Our experience thus far has led us to identify several benefits of applying MOST to optimize myPlaybook. First, MOST efficiently uses scarce resources such as money and participants. Second, MOST enables us to identify which specific components need to be refined based on experimental evidence rather than extracted from non-experimental post hoc analyses. Finally, using MOST allows us to strive for a greater public health impact rather than settling on statistical significance alone.

In this article, we described an iterative approach to improving myPlaybook. The alternative would be to conduct a treatment package RCT followed by post hoc analyses, revising the treatment package, conducting another RCT, and then repeating the cycle. Although this process has the advantage of being familiar, it takes longer than the approach described here. Moreover, post hoc analyses based on data from an RCT provide less definitive evidence about the effectiveness of individual components than the factorial experiments used in MOST. Therefore, these analyses give intervention scientists less information to guide their decisions about revising the intervention.

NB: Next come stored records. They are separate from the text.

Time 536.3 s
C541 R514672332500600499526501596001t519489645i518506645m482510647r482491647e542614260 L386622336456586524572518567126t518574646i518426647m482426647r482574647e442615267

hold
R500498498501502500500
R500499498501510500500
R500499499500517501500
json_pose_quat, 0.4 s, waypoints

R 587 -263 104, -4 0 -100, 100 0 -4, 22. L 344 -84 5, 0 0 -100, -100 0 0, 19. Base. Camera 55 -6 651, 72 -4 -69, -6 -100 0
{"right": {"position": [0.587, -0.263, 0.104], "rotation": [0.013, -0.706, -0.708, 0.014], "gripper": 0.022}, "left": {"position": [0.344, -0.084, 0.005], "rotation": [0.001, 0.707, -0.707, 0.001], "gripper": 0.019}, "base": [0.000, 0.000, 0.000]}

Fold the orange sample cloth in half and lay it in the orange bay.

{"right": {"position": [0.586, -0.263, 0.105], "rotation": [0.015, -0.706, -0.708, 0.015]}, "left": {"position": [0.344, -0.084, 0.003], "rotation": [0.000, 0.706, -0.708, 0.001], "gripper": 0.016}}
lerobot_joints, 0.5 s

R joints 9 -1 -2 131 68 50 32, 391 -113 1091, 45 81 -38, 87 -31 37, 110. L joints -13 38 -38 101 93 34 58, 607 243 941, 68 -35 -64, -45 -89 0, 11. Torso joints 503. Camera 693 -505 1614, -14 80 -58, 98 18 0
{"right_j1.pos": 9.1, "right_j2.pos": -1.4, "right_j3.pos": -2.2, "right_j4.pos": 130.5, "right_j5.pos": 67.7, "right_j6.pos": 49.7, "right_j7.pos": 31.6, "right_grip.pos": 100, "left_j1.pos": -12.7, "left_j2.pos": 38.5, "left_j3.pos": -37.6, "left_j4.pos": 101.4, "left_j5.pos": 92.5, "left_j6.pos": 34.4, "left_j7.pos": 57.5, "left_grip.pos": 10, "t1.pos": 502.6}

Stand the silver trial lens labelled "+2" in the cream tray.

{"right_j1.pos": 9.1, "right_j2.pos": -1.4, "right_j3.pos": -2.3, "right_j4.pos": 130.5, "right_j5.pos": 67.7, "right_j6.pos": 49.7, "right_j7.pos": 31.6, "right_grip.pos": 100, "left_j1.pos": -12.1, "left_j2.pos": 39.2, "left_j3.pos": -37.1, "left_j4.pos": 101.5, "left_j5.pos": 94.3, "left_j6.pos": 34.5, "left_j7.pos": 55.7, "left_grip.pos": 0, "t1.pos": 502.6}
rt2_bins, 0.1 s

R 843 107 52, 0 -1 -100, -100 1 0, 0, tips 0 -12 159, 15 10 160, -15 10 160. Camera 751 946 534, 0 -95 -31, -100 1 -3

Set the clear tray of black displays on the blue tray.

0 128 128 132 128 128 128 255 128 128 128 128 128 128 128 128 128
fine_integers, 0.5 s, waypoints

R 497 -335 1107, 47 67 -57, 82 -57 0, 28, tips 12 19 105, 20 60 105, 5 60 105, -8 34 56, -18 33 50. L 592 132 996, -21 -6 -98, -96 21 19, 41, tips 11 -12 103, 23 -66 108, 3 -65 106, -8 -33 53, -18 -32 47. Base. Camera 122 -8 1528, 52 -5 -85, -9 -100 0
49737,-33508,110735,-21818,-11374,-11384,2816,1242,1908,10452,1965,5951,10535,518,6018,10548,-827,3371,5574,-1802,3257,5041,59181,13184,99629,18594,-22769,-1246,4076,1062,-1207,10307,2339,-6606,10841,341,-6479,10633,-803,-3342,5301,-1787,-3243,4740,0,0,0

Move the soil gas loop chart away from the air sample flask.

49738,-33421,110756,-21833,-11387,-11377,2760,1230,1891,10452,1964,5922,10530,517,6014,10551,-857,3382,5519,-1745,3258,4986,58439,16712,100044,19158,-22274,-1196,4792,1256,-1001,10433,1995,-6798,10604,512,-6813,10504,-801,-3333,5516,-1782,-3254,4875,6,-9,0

Ideally, an iterative process of intervention improvement like the one we are using in the Optimization Phase would be repeated as many times as necessary to achieve a complete set of highly effective components. Realistically, resource and time limitations will always constrain the investigation to some number of cycles. It would be helpful if, when applying for funding, it were acceptable to build some flexibility into the research plan that would empower the investigator to change the direction of the research plan based on the results of the work to date. For example, a research plan could call for making a decision after two cycles of experimentation/revision/experimentation whether (a) another cycle of revision is needed, or (b) it is time to move to the Evaluation Phase of MOST and evaluate he treatment package by means of an RCT. Although NIH study sections generally do not support the inclusion of such flexibility in research proposals, in our view this flexibility would improve the use of research resources and allow the field of intervention science to move forward faster.

CONCLUSIONS

We believe that the time is right to move beyond the treatment package approach and begin a paradigm shift in methods for the development, optimization, and evaluation of behavioral interventions. MOST provides a step-by-step blueprint for intervention scientists to rethink “business as usual” and achieve this goal. The engineering principles that are at the core of MOST provide much-needed guidance on how to move from early stage development and testing to evaluation of an optimized behavioral intervention. Such a systematic and principled approach is needed to ensure the efficient use of limited resourced and to maximize the public health impact of behavioral interventions.